JBS Black Light is a nonspecific fluorescent crystal dye suitable for the detection of protein crystals in crystallization trials [1].

It has been demonstrated that the addition of small amounts of a non-specific fluorescent dye to the protein sample directly before crystallization yields a significantly enhanced fluorescence signal [1].

The signal can be exploited to contrast protein crystals above background artifacts and enables the detection of microcrystals, even if they are located under a protein skin. Further, it can be used to differentiate protein crystals from salt crystals since the latter show no significant fluorescence. Beside the examination of crystallization trials, JBS Black Light can be also used to visualize and identify crystals within a cryo loop.

JBS Black Light is non-fluorescent in water. It only becomes fluorescent when bound to hydrophobic regions of the protein. Thus, it is a sensitive indicator of protein folding, conformational changes and other processes that alter the exposure of the protein sample to the surrounding solvent.

An investigation of 10 proteins has revealed that the addition of low concentrations of fluorescent dye (μM to nM) has no significant effect upon the crystallization behavior of proteins. Only in one case an increased tendency to protein precipitation has been observed at a final dye concentration of 9 mM. This could be omitted by choosing lower dye concentrations [1].

Using a low-power broad bandpass UV-light source, significant fluorescence signals could be observed in the range of 9 mM to 9 μM dye concentration in the protein sample. Applying longer exposure times, this could be decreased to values as low as 0.9 nM [1].

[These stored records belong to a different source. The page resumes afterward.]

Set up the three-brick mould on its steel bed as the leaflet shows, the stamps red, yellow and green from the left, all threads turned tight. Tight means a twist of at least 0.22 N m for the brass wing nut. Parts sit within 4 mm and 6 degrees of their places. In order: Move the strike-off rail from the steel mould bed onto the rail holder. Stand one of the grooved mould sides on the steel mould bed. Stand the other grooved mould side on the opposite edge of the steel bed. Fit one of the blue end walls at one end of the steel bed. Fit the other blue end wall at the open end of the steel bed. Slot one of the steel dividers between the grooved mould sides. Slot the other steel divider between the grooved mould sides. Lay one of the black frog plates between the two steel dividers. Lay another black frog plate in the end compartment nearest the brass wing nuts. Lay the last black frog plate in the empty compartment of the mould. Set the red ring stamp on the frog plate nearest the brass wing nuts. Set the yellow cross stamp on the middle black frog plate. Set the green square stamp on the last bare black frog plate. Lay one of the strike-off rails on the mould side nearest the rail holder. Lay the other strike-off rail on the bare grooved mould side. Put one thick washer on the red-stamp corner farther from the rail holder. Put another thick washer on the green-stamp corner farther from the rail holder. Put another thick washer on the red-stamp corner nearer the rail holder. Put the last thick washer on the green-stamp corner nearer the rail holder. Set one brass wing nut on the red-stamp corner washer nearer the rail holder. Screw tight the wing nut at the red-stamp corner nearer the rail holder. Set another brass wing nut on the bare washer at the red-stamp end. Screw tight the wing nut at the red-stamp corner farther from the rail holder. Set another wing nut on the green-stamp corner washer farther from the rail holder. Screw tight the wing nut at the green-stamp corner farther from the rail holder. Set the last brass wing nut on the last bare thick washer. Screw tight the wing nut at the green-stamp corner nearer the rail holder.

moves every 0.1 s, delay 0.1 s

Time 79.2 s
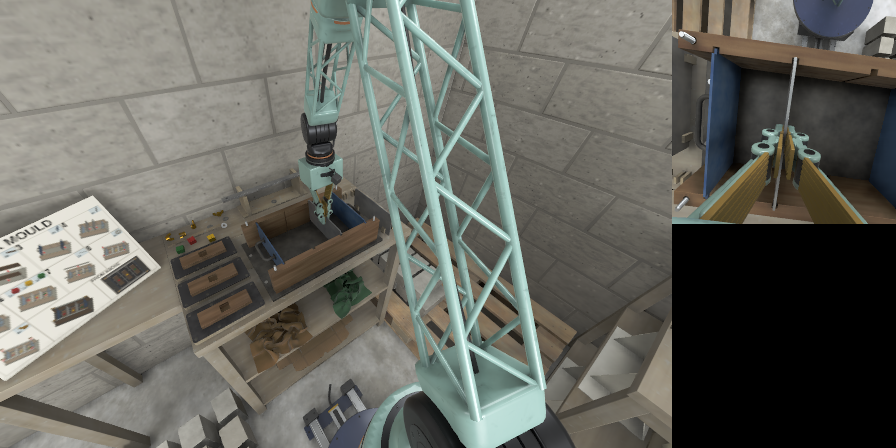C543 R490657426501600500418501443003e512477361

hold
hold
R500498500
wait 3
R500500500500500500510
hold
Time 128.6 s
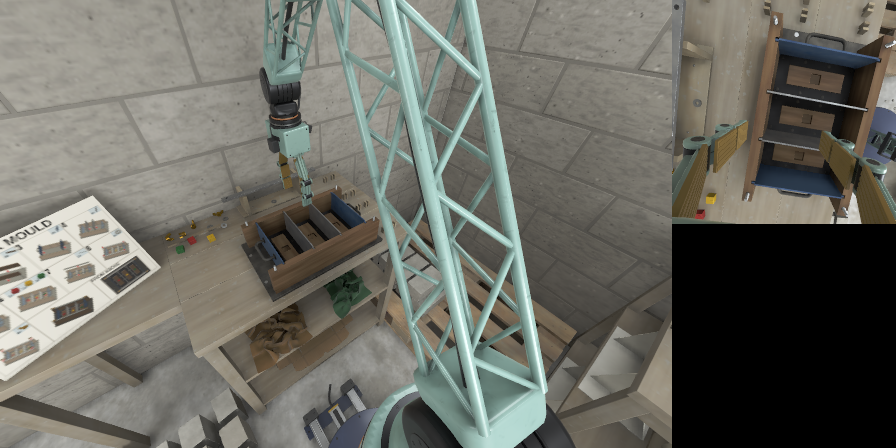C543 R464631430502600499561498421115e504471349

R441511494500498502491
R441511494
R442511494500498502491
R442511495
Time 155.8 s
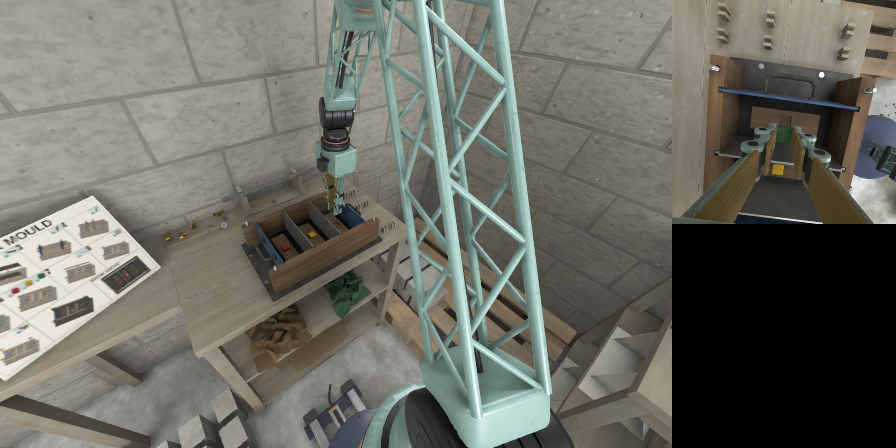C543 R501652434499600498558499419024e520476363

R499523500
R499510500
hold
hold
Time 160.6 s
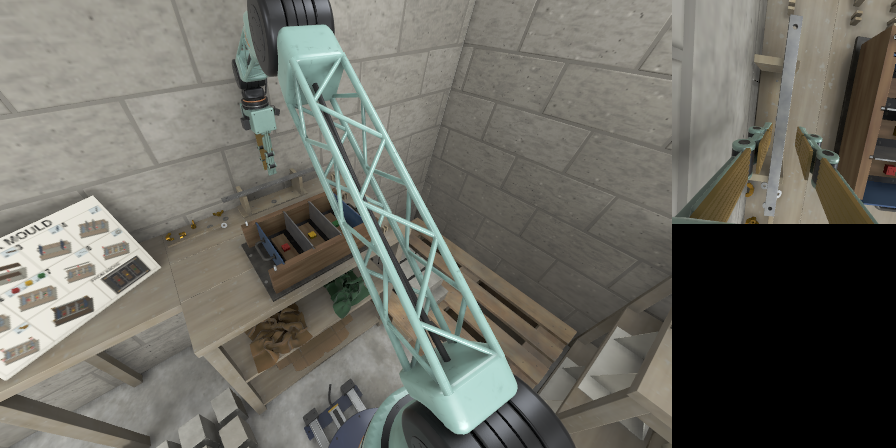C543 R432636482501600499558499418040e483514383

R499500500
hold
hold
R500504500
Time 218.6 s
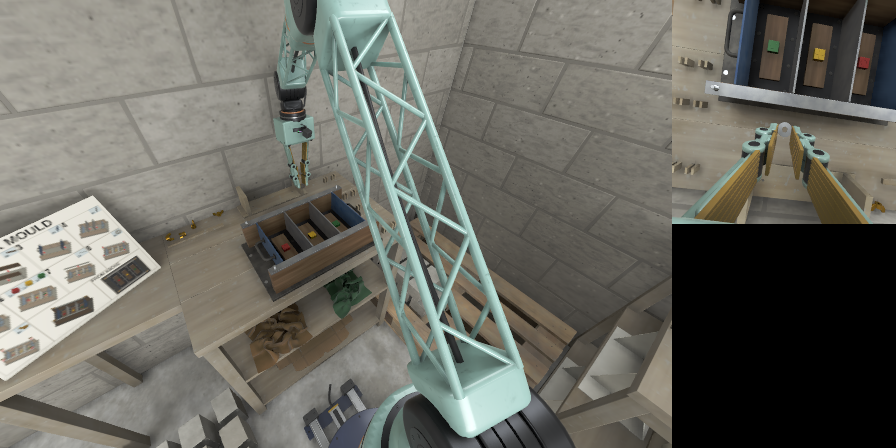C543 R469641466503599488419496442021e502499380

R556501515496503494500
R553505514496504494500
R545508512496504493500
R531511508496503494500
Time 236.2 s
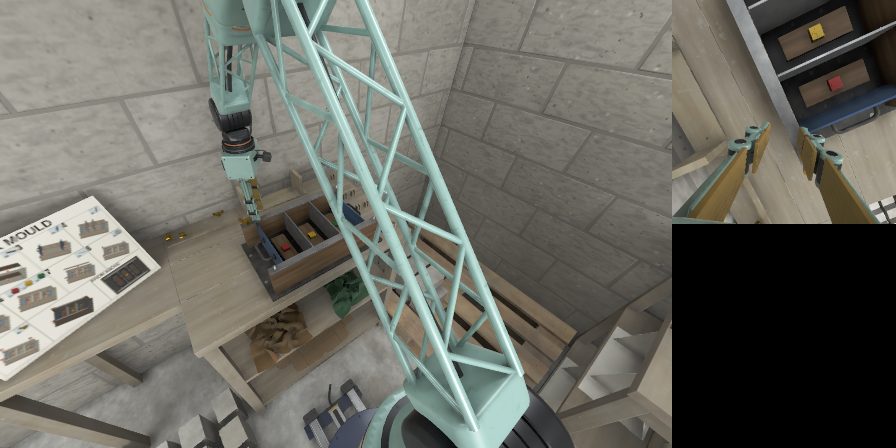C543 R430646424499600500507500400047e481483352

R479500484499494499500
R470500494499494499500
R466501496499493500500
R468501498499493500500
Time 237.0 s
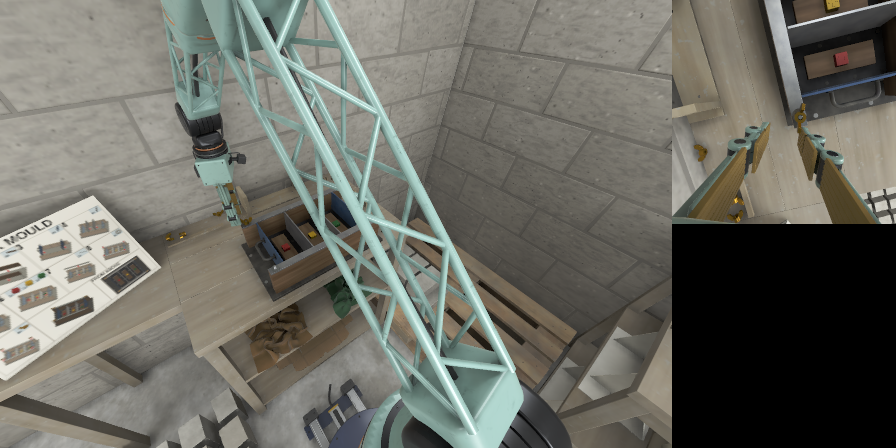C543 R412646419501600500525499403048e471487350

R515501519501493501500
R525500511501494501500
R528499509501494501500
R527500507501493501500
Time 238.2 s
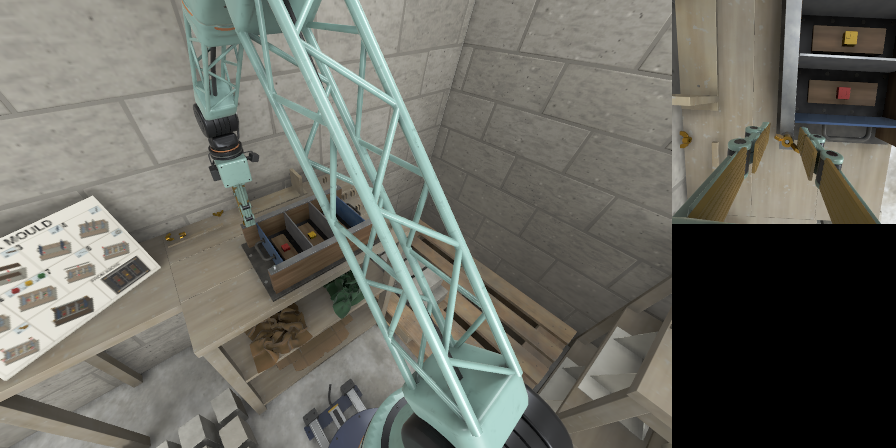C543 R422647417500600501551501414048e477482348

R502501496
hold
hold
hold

  • You may use the stock solution as is or prepare a favoured dilution of JBS Black Light in water, i.e. 1:10 or 1:100.
  • Add the aliquots of JBS Black Light to your protein sample in a ratio of 1:10 immediately prior to crystallization.
  • Perform your crystallization experiment as usual.
  • Store the crystallization plates in the dark or cover them with aluminium foil since the dye is degradable by visible light.
  • Visualize your crystallization plates under a fluorescence microscope with a low-power broad bandpass UV-light source. (A filter removing emission wavelength below 490 nm should be used to remove signals caused by native protein fluorophores.)

Selected References:
[1] Groves et al. (2007) A method for the general identification of protein crystals in crystallization experiments using a noncovalent fluorescent dye. Acta Cryst. D 63:526.